Tout le monde se rappelle que l’Église de Jérusalem a ses lettres de
noblesse : elle a enseigné la liturgie au monde entier. La liturgie de
Jérusalem connue par le Journal d’Égérie souligne à l’évidence la place de
l’Écriture dans la liturgie. Lex orandi lex credendi. Le mystère
pascal y tenait une place toute spéciale. Autre rappel qui s’impose : les
catéchèses de St Cyrille de Jérusalem nourries de la Bible. D’ailleurs
l’Institut de catéchèse du Patriarcat latin était mis sous la protection de
St Cyrille. Deux autres figures de l’Église de Terre sainte doivent être
évoquées brièvement : Origène, qui à Césarée maritime a fondé le premier
centre biblique et catéchétique et Saint Jérôme qui après avoir traduit la
bible en latin l’a commentée pour les fidèles dans un but catéchétique.
Il est bon de rappeler aussi que pour les Pères de l’Église la catéchèse
suivait une double méthode : c’est tantôt par les livres sapientiaux qu’on
commençait pour montrer que c’est à partir des problèmes concrets des gens
qu’il faut partir pour chercher dans la sagesse biblique une réponse ; c’est
tantôt par les livres historiques qu’on s’ouvrait aux leçons de l’histoire.
La catéchèse sans la Bible, Ancien et Nouveau Testament, n’était pas
concevable. Bien plus, la Bible elle même n’est qu’un résumé de la catéchèse
que les Juifs et chrétiens faisaient dans leurs familles et dans leurs
assemblées de prières. Quand les Juifs célèbrent la Pâque, le texte biblique
d’Exode 12 exige du père de famille qu’il se fasse le catéchète de sa
famille : « Lorsque ton fils te demandera : que signifie cet acte de culte
tu lui répondras : C’est le sacrifice de la Pâque pour le Seigneur qui a
épargné les maisons des Israélites quand il a frappé l’Égypte »
(Ex 12,26).
Le Nouveau Testament, en particulier les Actes des Apôtres, relate de son
côté la catéchèse de la communauté primitive concernant le kérygme : la mort
et la résurrection de Jésus et la catéchèse de Jésus cheminant avec ses
disciples et leur ouvrant le livre de la nature pour les rapprocher de Dieu.
1. Difficultés dans le monde oriental de faire passer la Bible dans la
catéchèse.
Israël répète que la Bible est son livre que les chrétiens ont préféré
abandonner l’Ancien Testament pour se replier sur le Nouveau Testament.

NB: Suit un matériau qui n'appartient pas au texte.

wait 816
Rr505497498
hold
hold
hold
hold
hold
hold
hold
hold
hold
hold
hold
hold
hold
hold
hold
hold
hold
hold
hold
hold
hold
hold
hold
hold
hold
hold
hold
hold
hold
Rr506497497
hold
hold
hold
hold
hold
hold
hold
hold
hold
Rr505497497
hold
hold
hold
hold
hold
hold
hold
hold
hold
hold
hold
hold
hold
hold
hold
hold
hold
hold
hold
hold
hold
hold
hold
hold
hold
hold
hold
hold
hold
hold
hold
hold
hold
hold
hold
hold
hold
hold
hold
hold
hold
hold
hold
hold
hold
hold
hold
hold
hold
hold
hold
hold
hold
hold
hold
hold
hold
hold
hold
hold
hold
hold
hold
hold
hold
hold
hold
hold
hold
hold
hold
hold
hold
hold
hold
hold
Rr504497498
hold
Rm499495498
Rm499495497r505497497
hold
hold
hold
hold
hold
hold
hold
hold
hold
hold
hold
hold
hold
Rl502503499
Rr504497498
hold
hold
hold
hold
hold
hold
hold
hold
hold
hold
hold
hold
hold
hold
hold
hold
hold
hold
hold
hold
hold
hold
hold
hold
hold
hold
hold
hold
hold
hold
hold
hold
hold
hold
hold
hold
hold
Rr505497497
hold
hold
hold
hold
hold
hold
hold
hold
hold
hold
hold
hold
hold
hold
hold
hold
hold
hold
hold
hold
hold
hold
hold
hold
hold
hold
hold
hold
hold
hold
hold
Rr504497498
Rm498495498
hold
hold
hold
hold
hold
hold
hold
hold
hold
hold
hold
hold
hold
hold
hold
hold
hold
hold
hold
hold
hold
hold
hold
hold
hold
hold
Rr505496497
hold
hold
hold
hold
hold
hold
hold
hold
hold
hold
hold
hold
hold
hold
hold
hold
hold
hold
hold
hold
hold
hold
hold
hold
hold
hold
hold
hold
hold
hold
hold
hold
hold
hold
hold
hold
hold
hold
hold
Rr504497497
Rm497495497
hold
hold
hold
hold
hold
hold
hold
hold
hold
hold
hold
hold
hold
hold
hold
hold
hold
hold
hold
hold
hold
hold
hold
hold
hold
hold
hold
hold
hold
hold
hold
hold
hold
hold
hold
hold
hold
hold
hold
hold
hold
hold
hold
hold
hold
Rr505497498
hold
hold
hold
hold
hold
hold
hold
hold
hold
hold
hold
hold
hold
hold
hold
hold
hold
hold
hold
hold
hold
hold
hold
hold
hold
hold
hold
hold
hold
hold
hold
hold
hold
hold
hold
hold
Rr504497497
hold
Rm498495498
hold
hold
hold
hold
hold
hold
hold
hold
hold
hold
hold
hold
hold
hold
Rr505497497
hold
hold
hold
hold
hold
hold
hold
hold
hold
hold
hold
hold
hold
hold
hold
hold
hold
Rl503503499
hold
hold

Israël fait une lecture politique de la Bible. Ce livre sert à la formation
de base dans les écoles. Abandonner l’Ancien Testament aux Juifs de la part
des chrétiens, signifie accepter que la lecture politique de la Bible est
valable. Or toute la tradition néotestamentaire et patristique a toujours
affirmé que le christianisme ne retenait que la lecture christologie de l’Ancien
Testament.
Un exemple : dans la Bible Dieu promet la terre à Abraham. Les Juifs en
concluent que cette terre est à eux. Comment les chrétiens ont-ils relu
cette promesse à la lumière de la Béatitude : « Bienheureux les doux car ils
possèderont la terre ». Origène dans son traité sur Josué propose la lecture
chrétienne du don de la terre.
D’ailleurs dans le judaïsme le psaume 37 que Jésus cite dans la béatitude
était l’objet de nombreuses relectures. A Qumran hériter la terre signifiait
entrer dans la communauté de l’alliance. Philon d’Alexandrie disait
qu’hériter la terre signifiait s’ouvrir au don de la sagesse. Pour les
Pharisiens hériter la terre signifiait hériter la vie éternelle. Pour Jésus
hériter la terre, c’est accueillir le Royaume.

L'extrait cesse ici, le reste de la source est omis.